As before, let’s establish optimal number of clusters.
# clustering with triangle graphics
fviz_nbclust(results, FUNcluster=cluster::pam, k.max = 7)
fviz_nbclust(results, FUNcluster=cluster::pam, method="gap_stat", k.max = 7)+ theme_classic() # factoextra::
According to Silhouette Statistic, 6-7 clusters should be chosen, whereas Gap Statistic indicates mainly 6 clusters. As 6 clusters were recommended by both methods, they will be used in the further analysis.
pam1<-eclust(results, "pam", k=6) # factoextra::
fviz_silhouette(pam1)
## cluster size ave.sil.width
## 1 1 6 0.10
## 2 2 4 0.44
## 3 3 4 0.25
## 4 4 7 0.39
## 5 5 5 0.36
## 6 6 3 0.16
PAM algorithm brought completely different results to K-means method. It established 6 different clusters, yet if one looked closely countries are logically better grouped than 2 clusters in K-means. Unfortunately, Silhouette statistic is not higher than K-means one. It is equal to only 0.29.
Let’s see how results look on the map.
cluster <- pam1$cluster
map_cluster <- data.frame(country = c("BE","BG","CZ", "DK", "DE", "EE", "IE", "ES",
"FR", "HR", "IT", "LV", "LT", "LU", "HU", "MT", "NL", "AT", "PL",
"PT", "RO", "SI", "SK", "FI", "SE", "GB", "IS", "NO", "CH"),cluster)

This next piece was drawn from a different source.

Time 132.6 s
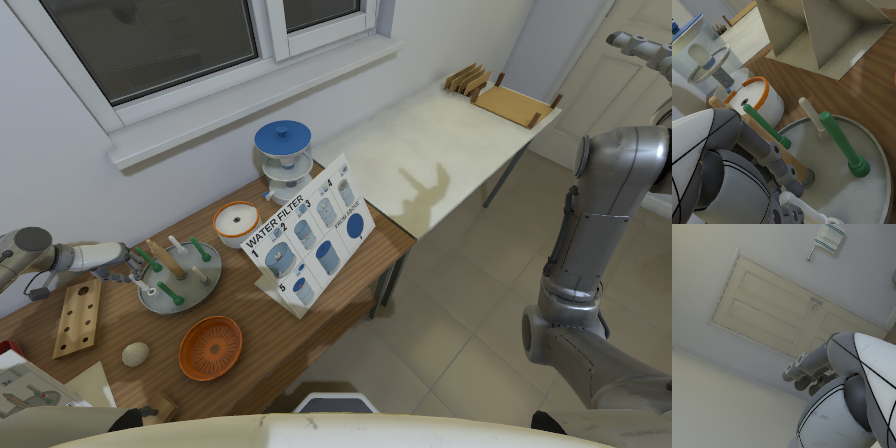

clustering <- joinCountryData2Map(map_cluster,
joinCode = "ISO2",
nameJoinColumn = "country")
## 29 codes from your data successfully matched countries in the map
## 0 codes from your data failed to match with a country code in the map
## 214 codes from the map weren't represented in your data
map <- mapCountryData(clustering,
nameColumnToPlot="cluster",
catMethod = "categorical",
missingCountryCol = gray(.8),
addLegend = F,
colourPalette = c("deepskyblue4","darkred","aquamarine4","antiquewhite3","coral3","purple"),
borderCol = "black",
mapTitle = "PAM clusters",
xlim = c(-20, 45), ylim = c(40, 71))
do.call(addMapLegendBoxes, c(map,
x = 'top',
title = "Cluster number",
horiz = TRUE,
bg = "transparent",
bty = "n"))
Hierarchical Clustering will be conducted by using cluster dendrogram, which presents hierarchy of clusters.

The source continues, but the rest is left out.